WHAT IS THE FELLOWSHIP OF THE RINGLETS?


In January 2015, following a routine check by my vigilant GP, I was diagnosed with invasive breast cancer.

As a Brit living in Sydney, Australia since 2008, I realised over the following days just how many of my friends and family were scattered across the globe and different timezones.

The Fellowship of the Ringlets was originally just a tremendous pun and the title of a closed Facebook group I created to keep those distant friends and family in the loop and worry-free.

But over 12 months, my little group somehow grew from 80 to 800+ and became a veritable band of brothers, a support team like no other and a true Fellowship in every sense of the word.

Their love, laughter and rallying cries have been the greatest tonic a little ringlet'd cancer-face like me could have wished for.

The following letters, musings, incoherent ramblings and occasional bouts of bad language are for them all.

Welcome to the Fellowship of the Ringlets.

VC x

Friday 10 July 2015

* OFF TO NZ FOR SOME RADIATION PREP

Dear Fellowship, 

So this particular post is coming to you from about 39,000 feet up, as I push off to sunny but freezing Auckland for a weekend of fun, friends and fine wine.

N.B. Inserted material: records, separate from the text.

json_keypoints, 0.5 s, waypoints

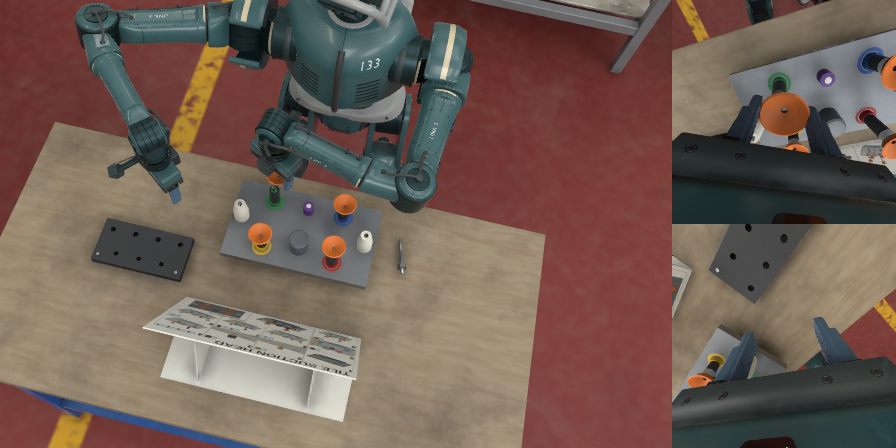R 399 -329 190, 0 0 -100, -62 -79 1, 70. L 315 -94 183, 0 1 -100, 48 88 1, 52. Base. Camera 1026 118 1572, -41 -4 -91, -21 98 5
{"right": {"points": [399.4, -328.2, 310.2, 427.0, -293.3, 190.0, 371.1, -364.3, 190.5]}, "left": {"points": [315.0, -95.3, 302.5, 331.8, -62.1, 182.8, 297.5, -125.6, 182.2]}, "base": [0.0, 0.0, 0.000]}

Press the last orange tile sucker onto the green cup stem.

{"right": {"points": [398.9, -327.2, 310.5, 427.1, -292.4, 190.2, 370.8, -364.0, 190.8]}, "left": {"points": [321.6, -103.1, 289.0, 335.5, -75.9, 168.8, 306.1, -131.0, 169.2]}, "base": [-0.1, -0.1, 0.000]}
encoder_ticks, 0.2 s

The fun and friends better be bringing their A-game because sadly, the fine wines of Waiheke Island will have little to offer this chemofaced teetotaller. I know. Me. Teetotal. Madness. It's the vineyards of the world I feel sorry for.


Aussie passport debut!
Seemed only fitting that I get in a trip to New Zealand just before radiation with Sunburn Sue kicks off on Monday. The last time I got on a plane was to my beloved Queenstown just before things got all egg-freezing, ringlet-chopping, chemo-serious, and that seemed to set me in pretty good stead for the coming months, so I'm thinking a quick recharge of the Connerty batteries in NZ and some quality time with good people is perhaps the perfect way to prep for the final 6 weeks of this cancery tale.


Low key Kiwi weekend pad 

Jez's 30th in NZ

Hard to believe chemo is now done and dusted - this final round was pretty good with no major dramas. I now have about 4 stubborn eyelashes valiantly hanging on for dear life and trying to do the job of several times their number, namely to protect my delicate eyes from the elements, bless 'em. In all honesty, they should just give up - my eyes are watering constantly which is very confusing for everyone. Is she crying? Why are her eyes so puffy? Has she been punched in the face? Why is she wearing shades indoors?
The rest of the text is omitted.